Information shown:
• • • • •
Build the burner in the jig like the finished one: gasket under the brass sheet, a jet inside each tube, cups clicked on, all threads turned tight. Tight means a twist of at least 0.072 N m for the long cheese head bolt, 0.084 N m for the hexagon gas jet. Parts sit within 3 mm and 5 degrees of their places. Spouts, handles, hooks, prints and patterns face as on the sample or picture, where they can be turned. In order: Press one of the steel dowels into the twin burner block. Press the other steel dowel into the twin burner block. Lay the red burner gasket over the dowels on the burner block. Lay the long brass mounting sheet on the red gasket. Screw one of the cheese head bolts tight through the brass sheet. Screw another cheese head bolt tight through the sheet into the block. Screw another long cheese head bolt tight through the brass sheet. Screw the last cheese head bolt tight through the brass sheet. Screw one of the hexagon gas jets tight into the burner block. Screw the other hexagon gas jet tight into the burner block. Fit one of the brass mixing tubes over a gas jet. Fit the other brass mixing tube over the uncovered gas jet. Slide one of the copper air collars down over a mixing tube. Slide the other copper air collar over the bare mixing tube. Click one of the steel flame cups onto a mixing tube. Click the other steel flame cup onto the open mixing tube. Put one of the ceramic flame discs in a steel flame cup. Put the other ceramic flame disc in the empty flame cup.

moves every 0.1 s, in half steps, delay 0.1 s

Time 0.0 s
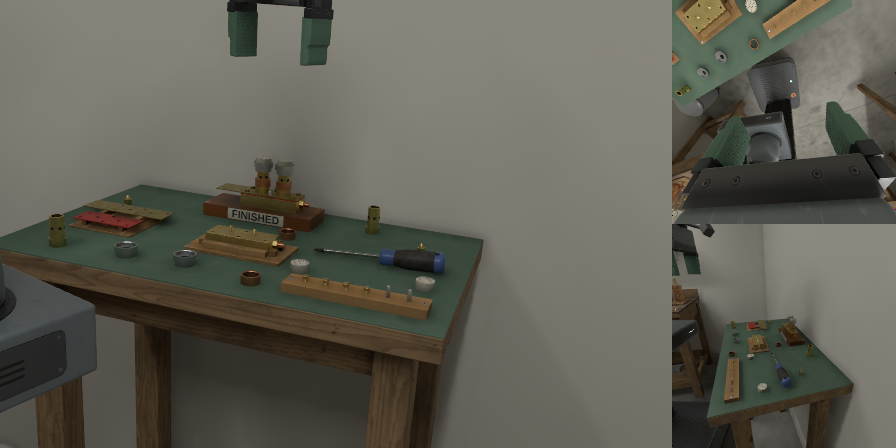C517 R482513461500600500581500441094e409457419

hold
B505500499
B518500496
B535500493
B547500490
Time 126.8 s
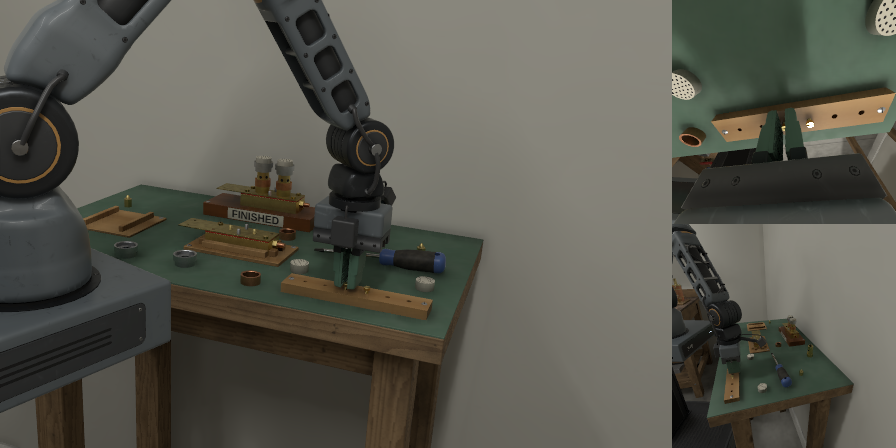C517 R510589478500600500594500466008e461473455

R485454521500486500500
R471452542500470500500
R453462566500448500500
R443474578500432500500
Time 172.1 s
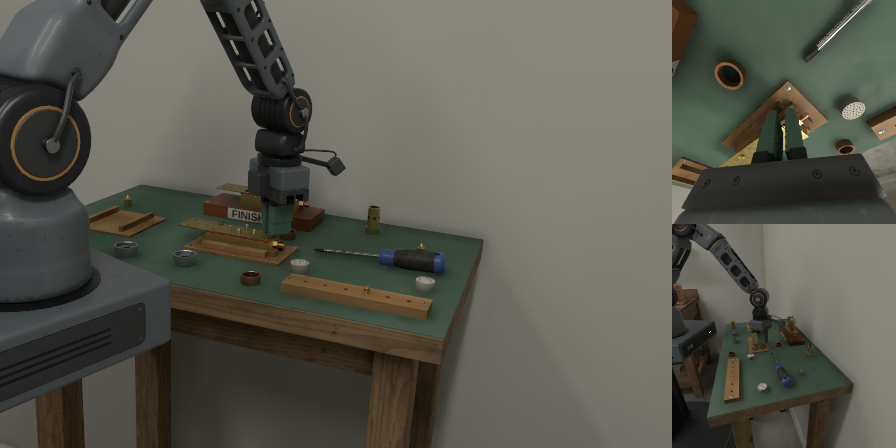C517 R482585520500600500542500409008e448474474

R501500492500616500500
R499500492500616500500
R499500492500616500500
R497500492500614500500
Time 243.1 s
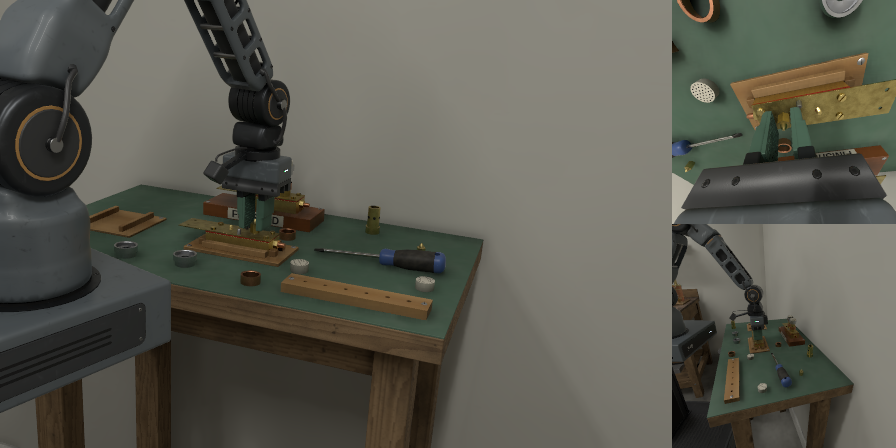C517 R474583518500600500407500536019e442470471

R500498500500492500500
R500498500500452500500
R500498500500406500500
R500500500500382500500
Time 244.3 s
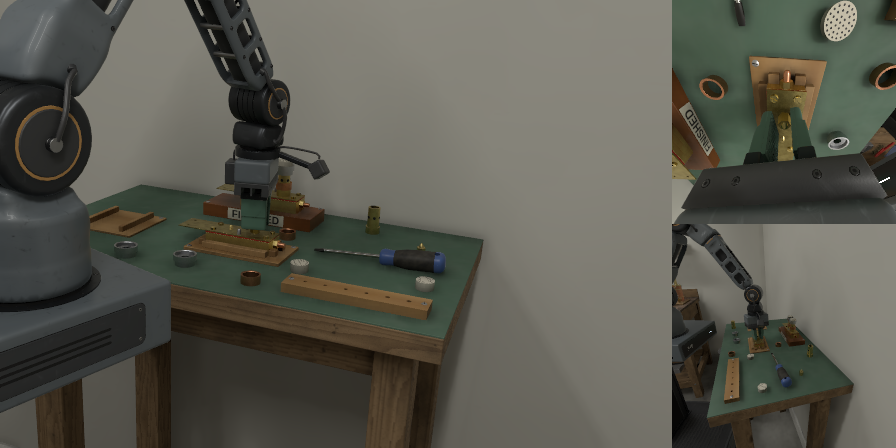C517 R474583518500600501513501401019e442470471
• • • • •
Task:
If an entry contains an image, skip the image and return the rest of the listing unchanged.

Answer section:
Build the burner in the jig like the finished one: gasket under the brass sheet, a jet inside each tube, cups clicked on, all threads turned tight. Tight means a twist of at least 0.072 N m for the long cheese head bolt, 0.084 N m for the hexagon gas jet. Parts sit within 3 mm and 5 degrees of their places. Spouts, handles, hooks, prints and patterns face as on the sample or picture, where they can be turned. In order: Press one of the steel dowels into the twin burner block. Press the other steel dowel into the twin burner block. Lay the red burner gasket over the dowels on the burner block. Lay the long brass mounting sheet on the red gasket. Screw one of the cheese head bolts tight through the brass sheet. Screw another cheese head bolt tight through the sheet into the block. Screw another long cheese head bolt tight through the brass sheet. Screw the last cheese head bolt tight through the brass sheet. Screw one of the hexagon gas jets tight into the burner block. Screw the other hexagon gas jet tight into the burner block. Fit one of the brass mixing tubes over a gas jet. Fit the other brass mixing tube over the uncovered gas jet. Slide one of the copper air collars down over a mixing tube. Slide the other copper air collar over the bare mixing tube. Click one of the steel flame cups onto a mixing tube. Click the other steel flame cup onto the open mixing tube. Put one of the ceramic flame discs in a steel flame cup. Put the other ceramic flame disc in the empty flame cup.

moves every 0.1 s, in half steps, delay 0.1 s

Time 0.0 s
C517 R482513461500600500581500441094e409457419

hold
B505500499
B518500496
B535500493
B547500490
Time 126.8 s
C517 R510589478500600500594500466008e461473455

R485454521500486500500
R471452542500470500500
R453462566500448500500
R443474578500432500500
Time 172.1 s
C517 R482585520500600500542500409008e448474474

R501500492500616500500
R499500492500616500500
R499500492500616500500
R497500492500614500500
Time 243.1 s
C517 R474583518500600500407500536019e442470471

R500498500500492500500
R500498500500452500500
R500498500500406500500
R500500500500382500500
Time 244.3 s
C517 R474583518500600501513501401019e442470471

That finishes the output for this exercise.